Follow-up: How would you handle circular dependencies between split state files?

You accidentally run `terraform destroy` and delete 30 resources from state. The infrastructure still exists in AWS. You have the previous state file from 2 hours ago. How do you recover?

Use state push to restore: 1) Stop everything. Don't run terraform commands. 2) Restore from backup: `terraform state push old-backup.tfstate`. This overwrites current empty state. 3) Run `terraform plan -refresh-only` to validate state matches AWS reality. Should show zero changes. 4) If validation fails: something in backup doesn't match AWS reality. Debug with `terraform state show resource | grep attribute` vs `aws describe-resources`. 5) Once validated, resume normal operations. 6) Preventive: add `lifecycle { prevent_destroy = true }` on critical resources. 7) Backup automation: daily state backups to S3: `terraform state pull | aws s3 cp - s3://state-backups/$(date +%Y%m%d).json`. 8) Set up CloudTrail alerts on state deletion. 9) Test disaster recovery quarterly: intentionally delete state, verify recovery process works.

Follow-up: How would you verify the restored state is truly correct before resuming operations?

A data structure in state changed format due to provider version update. The state file now has 100 resources with mismatched schema. Terraform refuses to work. How do you fix this state corruption?

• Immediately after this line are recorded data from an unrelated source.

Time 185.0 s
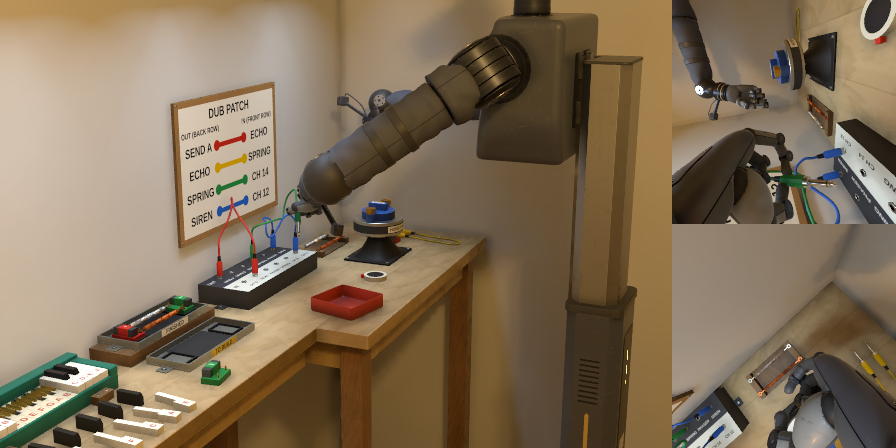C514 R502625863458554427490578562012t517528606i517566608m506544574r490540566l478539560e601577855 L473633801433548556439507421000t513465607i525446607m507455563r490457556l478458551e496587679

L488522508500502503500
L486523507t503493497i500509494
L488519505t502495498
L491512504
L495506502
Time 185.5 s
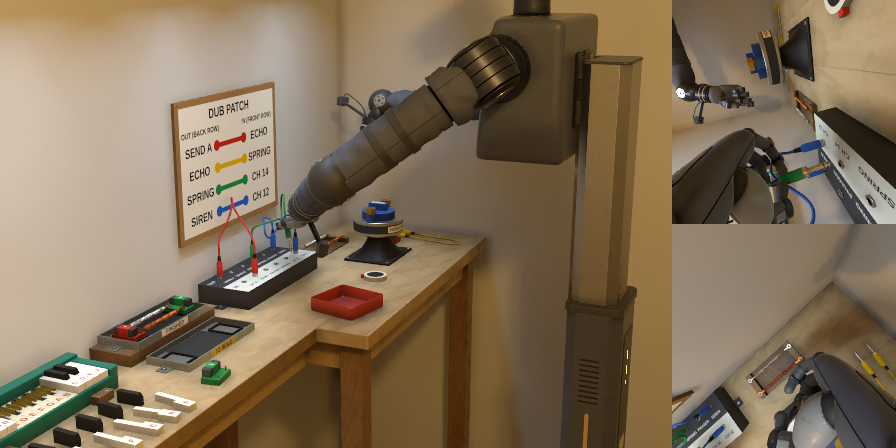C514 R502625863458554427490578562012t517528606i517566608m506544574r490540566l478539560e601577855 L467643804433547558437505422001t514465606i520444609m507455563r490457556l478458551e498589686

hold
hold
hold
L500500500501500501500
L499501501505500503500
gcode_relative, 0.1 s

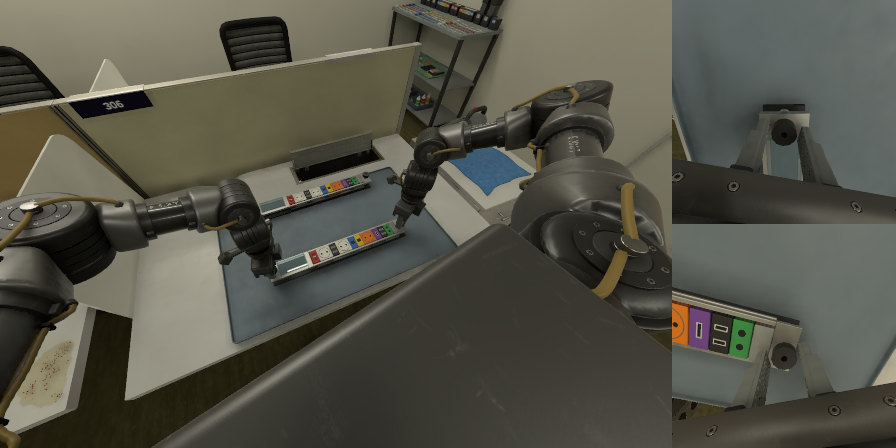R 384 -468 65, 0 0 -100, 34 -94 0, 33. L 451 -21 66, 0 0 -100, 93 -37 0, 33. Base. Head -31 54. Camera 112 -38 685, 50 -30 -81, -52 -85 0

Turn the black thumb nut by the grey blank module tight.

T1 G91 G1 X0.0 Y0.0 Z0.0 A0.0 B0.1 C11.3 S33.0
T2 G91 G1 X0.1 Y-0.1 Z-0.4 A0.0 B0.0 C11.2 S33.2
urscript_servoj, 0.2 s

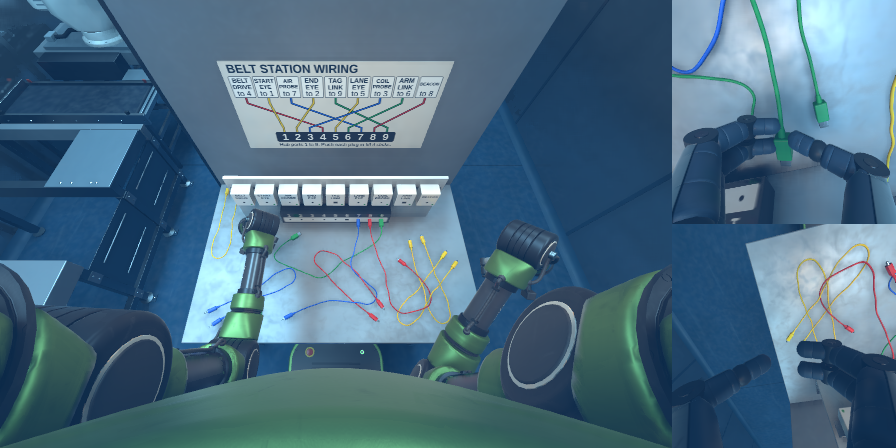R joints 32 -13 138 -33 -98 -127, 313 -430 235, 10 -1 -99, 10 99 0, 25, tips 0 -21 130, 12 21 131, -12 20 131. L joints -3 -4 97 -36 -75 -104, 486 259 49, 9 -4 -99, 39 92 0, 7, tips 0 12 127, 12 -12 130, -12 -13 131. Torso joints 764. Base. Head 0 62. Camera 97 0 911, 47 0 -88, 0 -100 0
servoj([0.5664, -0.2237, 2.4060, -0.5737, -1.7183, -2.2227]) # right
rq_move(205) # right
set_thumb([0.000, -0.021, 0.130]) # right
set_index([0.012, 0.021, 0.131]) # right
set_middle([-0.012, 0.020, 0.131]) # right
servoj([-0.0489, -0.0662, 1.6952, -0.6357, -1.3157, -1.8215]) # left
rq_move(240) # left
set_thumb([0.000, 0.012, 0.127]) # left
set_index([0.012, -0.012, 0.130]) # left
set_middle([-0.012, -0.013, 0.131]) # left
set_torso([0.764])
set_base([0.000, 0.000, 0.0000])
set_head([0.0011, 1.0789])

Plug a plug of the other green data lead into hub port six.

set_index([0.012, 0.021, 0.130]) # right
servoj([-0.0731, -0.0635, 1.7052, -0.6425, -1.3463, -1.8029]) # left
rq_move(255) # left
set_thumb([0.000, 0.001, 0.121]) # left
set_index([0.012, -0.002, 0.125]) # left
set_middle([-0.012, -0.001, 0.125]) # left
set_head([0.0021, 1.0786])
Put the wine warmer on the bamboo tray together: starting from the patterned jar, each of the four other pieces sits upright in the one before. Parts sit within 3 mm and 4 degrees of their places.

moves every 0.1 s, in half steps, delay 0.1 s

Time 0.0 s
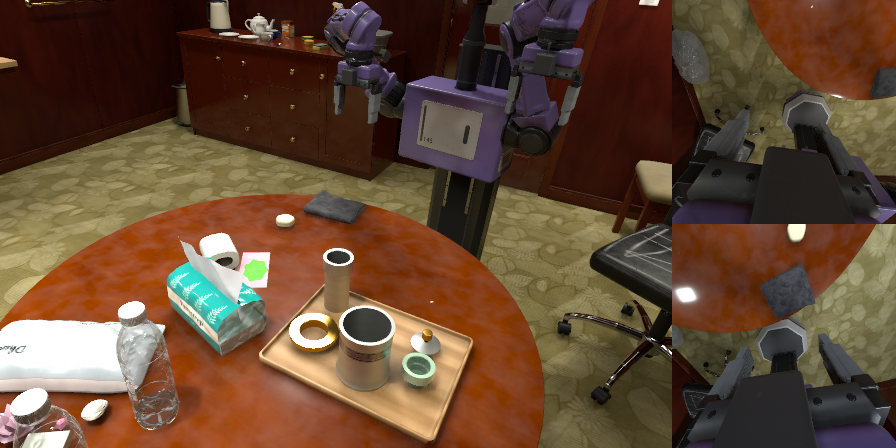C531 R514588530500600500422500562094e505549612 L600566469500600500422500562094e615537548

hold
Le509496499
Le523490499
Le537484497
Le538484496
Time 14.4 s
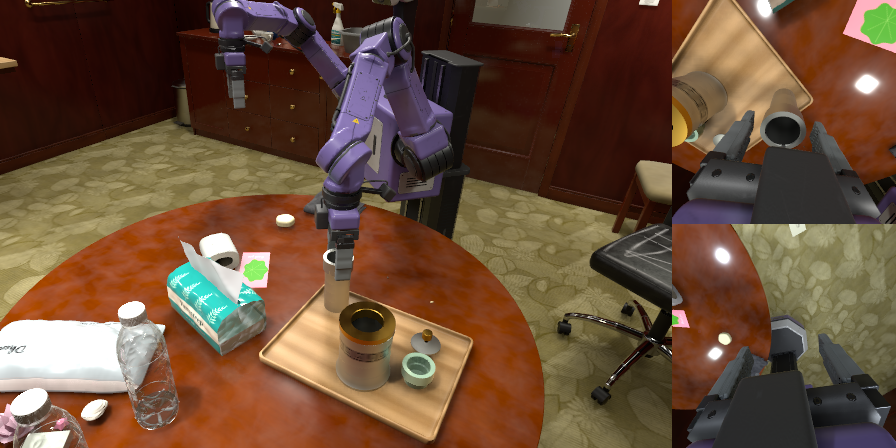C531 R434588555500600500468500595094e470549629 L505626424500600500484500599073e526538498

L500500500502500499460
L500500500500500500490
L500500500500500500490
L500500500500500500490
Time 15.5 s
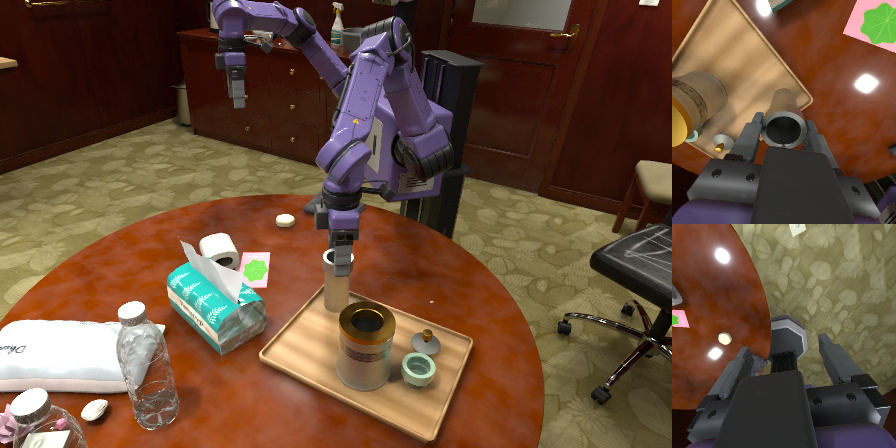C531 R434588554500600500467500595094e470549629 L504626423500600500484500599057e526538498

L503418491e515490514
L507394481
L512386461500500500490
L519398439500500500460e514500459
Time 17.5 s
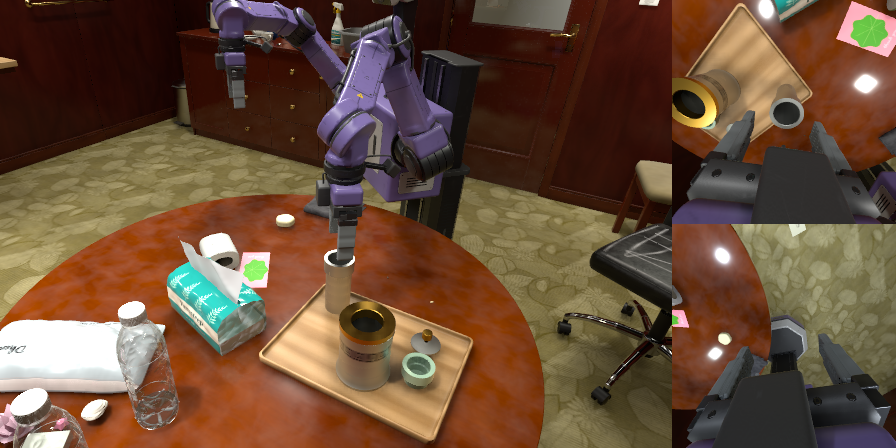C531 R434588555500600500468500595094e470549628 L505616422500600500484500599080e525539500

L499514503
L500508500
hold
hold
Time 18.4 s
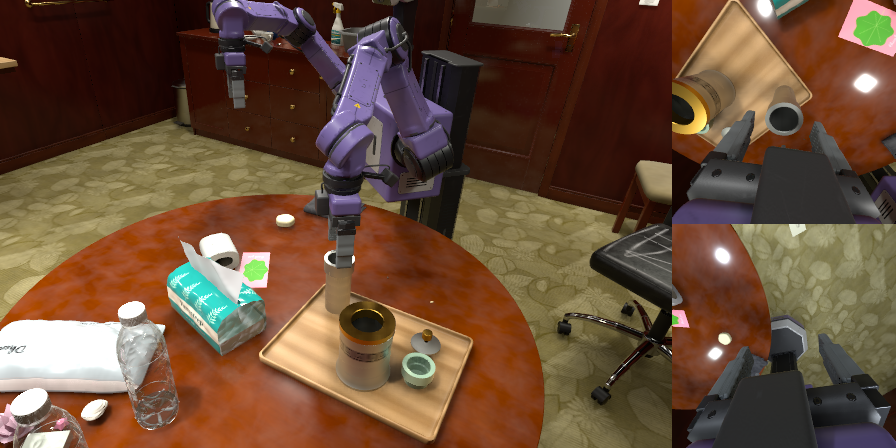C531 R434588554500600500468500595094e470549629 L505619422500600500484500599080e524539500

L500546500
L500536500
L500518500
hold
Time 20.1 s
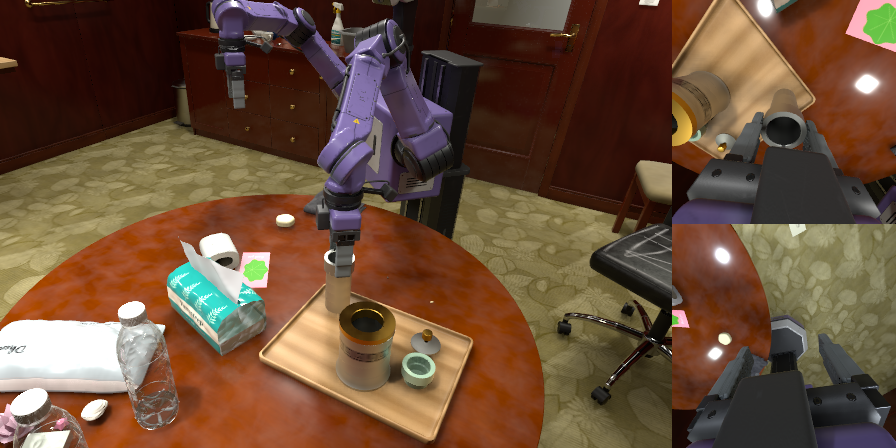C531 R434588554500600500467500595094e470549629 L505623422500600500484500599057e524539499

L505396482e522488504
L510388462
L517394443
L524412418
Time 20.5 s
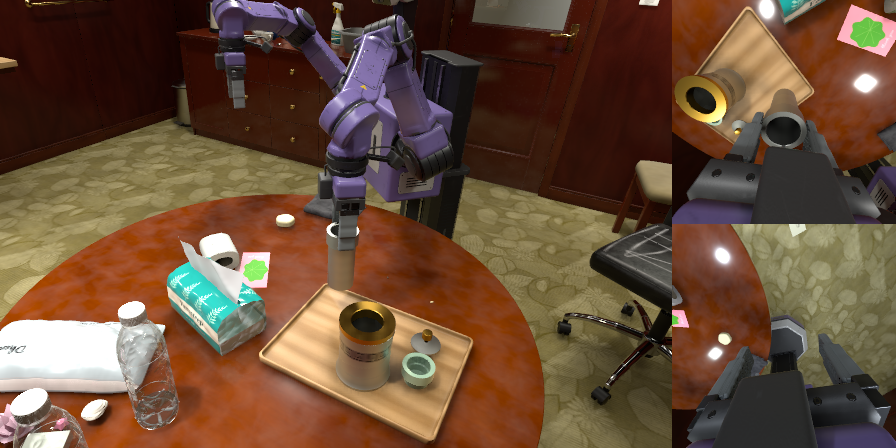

Use state edit with schema migration: 1) Extract state: `terraform state pull > corrupted.json`. 2) Identify schema mismatch: `terraform validate` error shows which resource has wrong schema. 3) Compare with provider documentation: understand what fields changed. 4) Manually edit JSON to fix schema: if old schema had `attr = { nested = "value" }` but new expects `attr = "flattened"`, update JSON accordingly. 5) Validate JSON syntax: `jq . corrupted.json` to ensure valid JSON. 6) Push corrected state: `terraform state push corrected.json`. 7) Run `terraform plan` to validate. If still errors, repeat steps. 8) If editing complex: revert provider version temporarily, export state in old format, import into new provider version. 9) Test in non-prod first. Document the fix for similar future issues.

Follow-up: How would you automate schema validation to catch these before they break state?

You're consolidating two company infrastructures after acquisition. Each has separate Terraform states with overlapping resources (same VPC, same databases, different names). Merging them would create conflicts. How do you unify?

Use careful import strategy for acquisition consolidation: 1) Audit both states: list all resources in both, identify overlaps. 2) For overlapping resources: decide which is authoritative. 3) Import into new canonical state: create unified root module with `module "legacy_app_a"` and `module "legacy_app_b"`. 4) In legacy_app_a module, use `terraform import aws_vpc.shared vpc-abc123` to claim ownership. 5) In legacy_app_b, use data source instead: `data "aws_vpc" "shared" { id = var.shared_vpc_id }` so legacy_b doesn't manage it. 6) Migrate code: refactor both HCLs to use new module structure with shared and unique resources. 7) Use state push to merge: for each resource in legacy B that's unique, add to new state. 8) Validate comprehensively: `terraform plan` must show zero changes. 9) Run governance: Sentinel policies ensure no resource conflicts. Schedule coordinated cutover with both teams.

Follow-up: How would you handle this merge if the two companies still need to operate independently post-acquisition?